Smartest people in the room assumed that we would never, ever again be fighting an open ocean naval campaign. The Pacific is mighty open and blue the last time I checked. With that shift in thinking, leadership in the five sided pleasure palace placed a bet that the Pacific, Atlantic, and Indian Oceans could be treated like the bathtub that is the Caribbean.

"The Navy’s transformation plan would retire all Spruance class destroyers and the first five Ticonderoga class cruisers by late 2006—well before the end of their expected service lives. It would also upgrade the combat systems and reliability of the remaining Ticonderogas and Perry class frigates.

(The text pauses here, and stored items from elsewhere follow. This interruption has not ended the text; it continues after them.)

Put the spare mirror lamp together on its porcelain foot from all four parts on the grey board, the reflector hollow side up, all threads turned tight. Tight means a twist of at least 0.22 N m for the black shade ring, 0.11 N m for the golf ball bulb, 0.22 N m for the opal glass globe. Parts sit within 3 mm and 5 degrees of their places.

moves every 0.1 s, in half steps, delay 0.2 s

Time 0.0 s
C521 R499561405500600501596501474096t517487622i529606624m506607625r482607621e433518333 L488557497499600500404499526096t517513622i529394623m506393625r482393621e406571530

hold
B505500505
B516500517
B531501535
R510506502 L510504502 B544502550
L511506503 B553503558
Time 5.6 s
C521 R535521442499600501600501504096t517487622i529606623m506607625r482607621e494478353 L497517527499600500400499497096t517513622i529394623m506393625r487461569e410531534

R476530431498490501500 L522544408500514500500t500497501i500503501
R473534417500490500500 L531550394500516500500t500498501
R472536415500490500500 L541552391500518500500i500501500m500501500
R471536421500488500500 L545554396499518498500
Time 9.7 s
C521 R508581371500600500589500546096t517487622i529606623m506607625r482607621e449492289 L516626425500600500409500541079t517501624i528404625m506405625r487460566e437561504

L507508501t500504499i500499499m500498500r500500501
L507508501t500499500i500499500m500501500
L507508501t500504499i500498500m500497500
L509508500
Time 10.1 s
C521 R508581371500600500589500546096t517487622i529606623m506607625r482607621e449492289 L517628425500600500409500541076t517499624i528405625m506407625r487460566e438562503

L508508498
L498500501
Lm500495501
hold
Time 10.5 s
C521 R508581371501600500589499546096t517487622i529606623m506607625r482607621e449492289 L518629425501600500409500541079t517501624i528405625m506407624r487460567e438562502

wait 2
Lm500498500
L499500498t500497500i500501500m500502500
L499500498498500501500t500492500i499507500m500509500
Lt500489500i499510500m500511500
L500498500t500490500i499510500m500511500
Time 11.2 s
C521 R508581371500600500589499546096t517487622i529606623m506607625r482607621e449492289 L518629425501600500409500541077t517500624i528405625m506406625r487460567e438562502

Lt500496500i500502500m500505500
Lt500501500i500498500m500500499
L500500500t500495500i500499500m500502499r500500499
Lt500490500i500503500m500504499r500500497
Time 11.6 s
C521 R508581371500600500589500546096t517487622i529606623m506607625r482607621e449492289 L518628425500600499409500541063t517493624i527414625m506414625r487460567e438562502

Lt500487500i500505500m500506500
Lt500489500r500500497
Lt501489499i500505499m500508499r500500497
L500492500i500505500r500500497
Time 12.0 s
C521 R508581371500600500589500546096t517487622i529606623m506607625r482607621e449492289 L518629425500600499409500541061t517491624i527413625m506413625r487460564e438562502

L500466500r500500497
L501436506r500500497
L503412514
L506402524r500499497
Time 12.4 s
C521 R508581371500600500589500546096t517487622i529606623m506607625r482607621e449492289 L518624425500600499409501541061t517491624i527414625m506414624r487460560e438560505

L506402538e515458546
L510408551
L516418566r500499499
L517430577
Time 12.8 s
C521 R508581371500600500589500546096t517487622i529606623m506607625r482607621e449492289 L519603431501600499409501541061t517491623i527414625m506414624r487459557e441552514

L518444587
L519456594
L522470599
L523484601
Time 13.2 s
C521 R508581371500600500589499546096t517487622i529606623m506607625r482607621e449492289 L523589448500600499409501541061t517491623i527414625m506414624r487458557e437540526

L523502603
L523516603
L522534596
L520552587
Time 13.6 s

The Navy’s main focus, however, is on buying the DD(X) future destroyer, starting in 2005; the littoral combat ship (LCS), also starting in 2005; and the CG(X) future cruiser, beginning around 2014."

Well, here we are in 2024. Zumwalts and (graciously) Less than Capable Seaframes are essentially worthless and CG(X) was aborted faster than a fetus in a van outside the Chicago DNC convention.

"In the past year, senior Navy admirals have argued that they need 375 ships to perform all of the missions asked of the service. By far the biggest change in force goals is the increase in the desired number of surface combatants to 160."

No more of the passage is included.